I can’t stop thinking about what Meyer told me. Four lives. An unfair sacrifice to demand just to kill one murderous woman—a sacrifice we wouldn’t have to make if no one had ever put that phoenix heart in her chest in the first place.
Her father must have been a truly evil or hopelessly naive man to resurrect his own daughter with the flesh of another’s life.
But then again, Grims have never shown themselves to be anything but bloodthirsty. Which is why we have to end this invasion right now, or the bloodshed will be unimaginable.
“Almost there!”
“I’ve got my grenades ready.” Mateo pats his hip, a fierce look on his face. “Let’s blow this chick wide open.”

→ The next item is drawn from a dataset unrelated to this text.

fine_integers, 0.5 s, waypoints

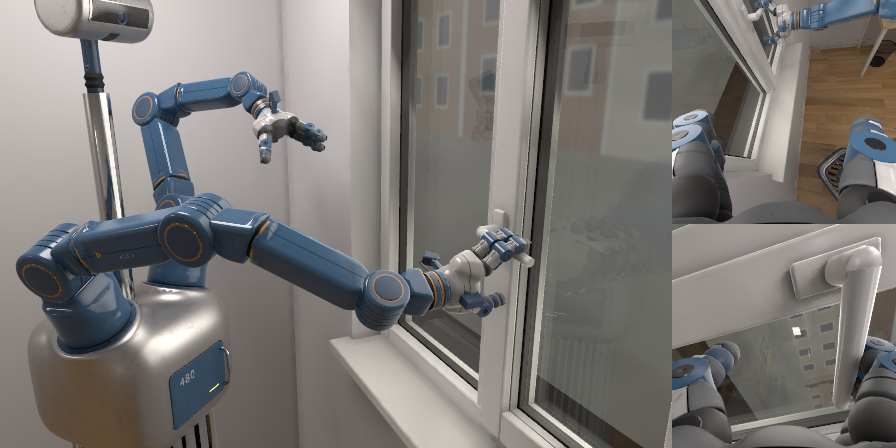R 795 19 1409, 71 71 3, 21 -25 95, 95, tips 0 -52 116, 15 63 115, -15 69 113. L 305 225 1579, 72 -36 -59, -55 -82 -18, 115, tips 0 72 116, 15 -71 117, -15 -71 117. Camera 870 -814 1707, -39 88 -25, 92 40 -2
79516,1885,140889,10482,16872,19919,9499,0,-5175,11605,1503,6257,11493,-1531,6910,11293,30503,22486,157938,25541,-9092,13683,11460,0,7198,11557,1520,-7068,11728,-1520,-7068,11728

“Let me do the spell first,” I remind him. “We’ve got four lives to sacrifice.”
Three of my own, and one of the headmaster’s. Let’s hope it goes more smoothly than everything else has so far tonight.
As we reach the exit of the prison complex in my time stream, slipping along as fast as we can go, I feel a twinge of danger at the center of my rib cage. My senses tell me that Lainey, a powerful Grim with hundreds of years of experience, has beaten us to the punch.
She's gotten to the campus.
And it won't take her long to get to the watchtower, find where that newborn phoenix is, and head in their direction—taking out countless shifters on her way, maybe even a spare heart or two for her dark spells.
I force my powers to their absolute max, knowing that this is our one and only chance to stop Lainey from getting a powerful, newborn heart that will no doubt last her an impossibly long time. As long as she's out there, with her influence over other Grim clans and ability to use dark magic even on campus, this place will never truly be safe.